Antarctic Glacier's Breakup Is Controlled by Seafloor Topography
Antarctica’s Pine Island Glacier holds a dubious honor—it is currently the largest Antarctic contributor to global sea-level rise, thanks to the enormous amount of ice it has lost in recent decades. Now scientists have identified the likely cause of some of the glacier’s most spectacular calving events, which have birthed icebergs several times the size of Manhattan.
The culprit: submerged rock ridges that poke up high enough to occasionally hit the bottom of the glacier. This activity creates small cracks that grow and eventually cause massive chunks of ice to break off. But the undersea rocks are not all bad news—they can also help stabilize the glacier by grinding against its underside, buttressing it against flowing faster out to sea.
Jan Erik Arndt, a geophysicist at the Alfred Wegener Institute Helmholtz Center for Polar and Marine Research in Germany, and his colleagues departed Punta Arenas, Chile, in February 2017 onboard the icebreaker Polarstern. A week or so later they arrived in Pine Island Bay, an inlet filled with icebergs and dominated by the glacier’s 40-meter-high face. They were there to figure out what controlled the stability of this expanse of ice.
Arndt and his colleagues launched sound waves from the Polarstern’s hull into the near-freezing water. By measuring how long it took the waves to bounce off the seafloor and return to the ship, the team mapped hundreds of square kilometers of the bay’s underwater topography. The researchers focused on an area exposed by the glacier’s recent calving—a swath of seafloor that used to lie below about 400 meters of ice. “It was a good opportunity to go in there and map this area that was not accessible before,” Arndt says.
He and his team discovered a complex undersea landscape. One feature literally stood out—a rocky outcropping that, at its tallest point, reached within 375 meters of the surface. “We were surprised to see this huge ridge,” Arndt says. This rock, the team realized, had very likely pushed against the bottom of Pine Island Glacier in the past. The giveaway was a bump on the glacier’s surface—glaciologists call it a “rumple”—directly above the location of the ridge in archival satellite images. “We saw the surface imprint of the topography underneath on the ice shelf,” Arndt explains. As the ice pressed against the ridge, it probably also acted as a brake, preventing the glacier from flowing unimpeded into the ocean, the researchers hypothesize. They suspect it had been effectively pinned that way since the 1940s.
But the brake eventually failed; Pine Island Glacier probably lost contact with the ridge in 2006, after a warmer current of water eroded the glacier’s underside. That is when the rumple disappeared in satellite images, the team reported in June in the Cryosphere. (Scientists say a volcano under the glacier, discovered earlier this year, most likely contributes to its thinning as well.) As Pine Island Glacier once again slid toward the sea, it probably hit other submerged rock features the Polarstern’s mapping identified, the researchers say. Those collisions stressed the ice, creating kilometer-long rifts spotted in images taken in 2007 and 2011. These rifts then grew, finally spawning giant icebergs.

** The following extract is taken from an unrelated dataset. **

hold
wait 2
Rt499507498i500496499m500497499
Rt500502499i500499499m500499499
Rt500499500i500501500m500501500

Seafloor features are “really important” to an ice shelf’s stability, says Richard Alley, a geoscientist at Pennsylvania State University, who was not involved in the research. This study is “addressing an interesting question in a fascinating place,” Alley says. Jeremy Bassis, a glaciologist at the University of Michigan, adds: “The troughs and bumps in the bottom of the ocean beneath the ice play a huge role in regulating when the ice will break.”
As glaciers flow into the sea and melt, sea levels rise. That is bad news for a large chunk of the world’s population; roughly 40 percent of all people live within 100 kilometers of a coastline. Some U.S. cities, such as New Orleans, already lie below sea level. Others, including Miami, currently experience regular flooding.
For now, Pine Island Glacier is stable—its northern section is pinned by a small hill on land, and its southern front is corralled by a thick stream of ice. But change is on the way, Arndt and his colleagues predict. Late last year they spotted a 30-kilometer-long rift in the glacier—the likely site of its next calving event.